Using the gts_isosurface_cartesian() function, it is possible to build a triangulated isosurface of a given user-defined function. As its name indicates this function assumes that the values of the user-defined function are defined for points located on a regular cartesian grid described by the GtsCartesianGrid parameter. The triangles describing the isosurface are computed for each pair of successive planes z and z+dz in a pipelined manner. Consequently only two planes need to be stored in memory at any time. This allows to construct isosurfaces for datasets too large to fit in main memory.

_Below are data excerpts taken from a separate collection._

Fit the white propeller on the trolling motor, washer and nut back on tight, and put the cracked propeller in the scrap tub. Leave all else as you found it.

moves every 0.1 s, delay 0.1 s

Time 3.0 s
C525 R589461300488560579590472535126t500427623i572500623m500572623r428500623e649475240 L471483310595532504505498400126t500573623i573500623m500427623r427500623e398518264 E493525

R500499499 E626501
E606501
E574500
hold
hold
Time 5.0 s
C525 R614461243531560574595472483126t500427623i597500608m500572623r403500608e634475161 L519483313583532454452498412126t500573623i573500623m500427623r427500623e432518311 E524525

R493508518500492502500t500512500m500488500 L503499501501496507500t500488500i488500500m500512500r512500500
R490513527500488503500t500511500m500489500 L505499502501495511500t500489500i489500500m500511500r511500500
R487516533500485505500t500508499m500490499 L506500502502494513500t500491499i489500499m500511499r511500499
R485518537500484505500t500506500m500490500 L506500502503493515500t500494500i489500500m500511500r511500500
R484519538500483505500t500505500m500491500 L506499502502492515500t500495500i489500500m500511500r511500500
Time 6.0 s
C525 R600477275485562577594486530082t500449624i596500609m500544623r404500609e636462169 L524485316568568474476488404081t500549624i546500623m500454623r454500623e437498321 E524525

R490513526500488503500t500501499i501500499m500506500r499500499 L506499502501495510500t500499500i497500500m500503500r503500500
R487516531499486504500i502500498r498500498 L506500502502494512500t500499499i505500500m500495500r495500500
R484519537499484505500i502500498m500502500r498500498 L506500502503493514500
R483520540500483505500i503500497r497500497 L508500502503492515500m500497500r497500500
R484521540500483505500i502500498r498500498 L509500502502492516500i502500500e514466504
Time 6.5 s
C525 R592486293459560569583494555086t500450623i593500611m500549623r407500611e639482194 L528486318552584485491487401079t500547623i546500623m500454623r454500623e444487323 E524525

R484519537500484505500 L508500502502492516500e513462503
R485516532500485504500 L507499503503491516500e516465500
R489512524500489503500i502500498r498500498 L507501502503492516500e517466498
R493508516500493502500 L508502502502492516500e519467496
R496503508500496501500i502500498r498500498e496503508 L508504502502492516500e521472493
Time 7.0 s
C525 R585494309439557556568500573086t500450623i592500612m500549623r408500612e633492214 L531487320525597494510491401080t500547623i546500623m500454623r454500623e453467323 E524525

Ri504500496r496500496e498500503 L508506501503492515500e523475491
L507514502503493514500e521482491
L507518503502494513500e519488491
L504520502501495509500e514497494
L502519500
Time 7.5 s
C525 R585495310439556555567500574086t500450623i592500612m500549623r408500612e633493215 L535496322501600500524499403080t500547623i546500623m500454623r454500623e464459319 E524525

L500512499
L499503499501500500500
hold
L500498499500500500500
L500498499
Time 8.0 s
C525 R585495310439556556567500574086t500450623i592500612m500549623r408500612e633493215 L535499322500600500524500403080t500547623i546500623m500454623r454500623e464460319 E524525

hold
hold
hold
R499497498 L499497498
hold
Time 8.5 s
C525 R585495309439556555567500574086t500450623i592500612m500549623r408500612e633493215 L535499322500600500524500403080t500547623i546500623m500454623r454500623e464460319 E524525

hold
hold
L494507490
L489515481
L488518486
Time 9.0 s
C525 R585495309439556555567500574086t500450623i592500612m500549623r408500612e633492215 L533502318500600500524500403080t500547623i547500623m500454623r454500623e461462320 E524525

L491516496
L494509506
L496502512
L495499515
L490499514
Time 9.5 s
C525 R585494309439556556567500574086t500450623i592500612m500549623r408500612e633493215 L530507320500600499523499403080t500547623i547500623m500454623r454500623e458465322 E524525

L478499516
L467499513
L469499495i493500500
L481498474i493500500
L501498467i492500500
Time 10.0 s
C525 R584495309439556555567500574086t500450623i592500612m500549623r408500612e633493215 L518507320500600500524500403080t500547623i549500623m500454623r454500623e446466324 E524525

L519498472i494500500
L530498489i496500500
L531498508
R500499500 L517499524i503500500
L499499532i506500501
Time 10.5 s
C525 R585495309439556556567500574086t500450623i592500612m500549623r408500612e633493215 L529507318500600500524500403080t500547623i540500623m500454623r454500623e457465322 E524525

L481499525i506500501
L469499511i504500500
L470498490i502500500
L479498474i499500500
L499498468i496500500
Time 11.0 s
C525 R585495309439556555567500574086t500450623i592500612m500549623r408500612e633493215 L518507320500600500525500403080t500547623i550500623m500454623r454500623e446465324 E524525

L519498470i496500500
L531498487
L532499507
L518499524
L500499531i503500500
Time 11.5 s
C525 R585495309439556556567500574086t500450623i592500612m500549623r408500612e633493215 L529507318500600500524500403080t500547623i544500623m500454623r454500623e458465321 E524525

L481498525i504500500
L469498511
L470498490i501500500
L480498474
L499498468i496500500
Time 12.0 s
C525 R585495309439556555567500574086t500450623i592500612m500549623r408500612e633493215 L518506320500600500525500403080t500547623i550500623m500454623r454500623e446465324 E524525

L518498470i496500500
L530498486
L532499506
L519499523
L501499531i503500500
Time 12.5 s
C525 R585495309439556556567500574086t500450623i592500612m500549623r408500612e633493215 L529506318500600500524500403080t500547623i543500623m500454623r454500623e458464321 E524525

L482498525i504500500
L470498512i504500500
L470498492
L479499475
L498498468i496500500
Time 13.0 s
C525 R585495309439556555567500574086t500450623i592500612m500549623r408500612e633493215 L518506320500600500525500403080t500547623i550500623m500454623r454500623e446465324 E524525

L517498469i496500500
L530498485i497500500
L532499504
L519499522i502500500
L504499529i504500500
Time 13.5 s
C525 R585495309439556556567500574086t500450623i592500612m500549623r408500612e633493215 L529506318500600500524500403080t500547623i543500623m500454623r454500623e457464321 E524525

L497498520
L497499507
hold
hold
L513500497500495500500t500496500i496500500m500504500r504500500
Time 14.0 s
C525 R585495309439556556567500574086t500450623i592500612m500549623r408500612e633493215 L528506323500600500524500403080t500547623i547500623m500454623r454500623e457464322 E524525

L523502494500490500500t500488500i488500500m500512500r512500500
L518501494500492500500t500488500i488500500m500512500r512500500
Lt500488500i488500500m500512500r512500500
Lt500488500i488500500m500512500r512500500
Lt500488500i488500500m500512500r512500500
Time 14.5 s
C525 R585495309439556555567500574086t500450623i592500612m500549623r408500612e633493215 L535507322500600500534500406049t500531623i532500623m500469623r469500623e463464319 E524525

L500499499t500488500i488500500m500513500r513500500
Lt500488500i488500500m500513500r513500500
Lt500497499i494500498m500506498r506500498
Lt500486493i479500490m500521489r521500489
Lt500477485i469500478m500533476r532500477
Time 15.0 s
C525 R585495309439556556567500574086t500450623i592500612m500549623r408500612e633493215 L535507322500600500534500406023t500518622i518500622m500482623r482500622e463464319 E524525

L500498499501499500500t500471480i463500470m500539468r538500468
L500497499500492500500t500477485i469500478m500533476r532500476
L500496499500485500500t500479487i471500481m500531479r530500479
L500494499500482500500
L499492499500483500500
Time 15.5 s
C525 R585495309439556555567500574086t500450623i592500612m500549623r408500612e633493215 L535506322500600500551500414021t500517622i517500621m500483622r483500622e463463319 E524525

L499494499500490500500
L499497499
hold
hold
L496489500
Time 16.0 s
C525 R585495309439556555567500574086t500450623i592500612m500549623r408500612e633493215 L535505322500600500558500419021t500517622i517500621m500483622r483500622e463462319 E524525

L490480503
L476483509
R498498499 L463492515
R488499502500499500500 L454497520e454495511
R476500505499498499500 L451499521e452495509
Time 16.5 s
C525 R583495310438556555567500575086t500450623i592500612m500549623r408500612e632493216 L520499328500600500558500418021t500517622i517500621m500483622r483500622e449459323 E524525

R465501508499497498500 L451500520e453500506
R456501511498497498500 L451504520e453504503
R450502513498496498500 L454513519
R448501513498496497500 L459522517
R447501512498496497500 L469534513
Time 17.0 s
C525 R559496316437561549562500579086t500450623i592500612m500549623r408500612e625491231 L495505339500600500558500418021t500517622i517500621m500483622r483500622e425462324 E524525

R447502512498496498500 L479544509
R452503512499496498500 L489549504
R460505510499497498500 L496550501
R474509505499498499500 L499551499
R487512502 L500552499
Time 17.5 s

A regular cartesian grid is defined by the number of points in each direction, the spatial increment in each direction and the coordinates of the first point.
A GtsIsoSlice is an opaque data structure containing the coordinates of the points located on the isosurface for a given slice of the user-defined function.
void (*GtsIsoCartesianFunc) (gdouble **a,
GtsCartesianGrid g,
guint i,
gpointer data);
This user-defined function is passed to the gts_isosurface_cartesian()
function. Given a particular GtsCartesianGridg it must fill the array a
with the values of the function for the plane z=g.z (or for the corresponding
index i). This function is always called in order by gts_isosurface_cartesian(), i.e. i varies from 0 to g.nz - 1 with an increment of one (and similarly g.z is incremented every time by g.dz).
Adds to surface new faces defining the isosurface f(x,y,z) = iso. By
convention, the normals to the surface are pointing toward the positive
values of f(x,y,z) - iso.
The user function f is called successively for each value of the z
coordinate defined by g. It must fill the corresponding (x,y) plane with
the values of the function for which the isosurface is to be computed.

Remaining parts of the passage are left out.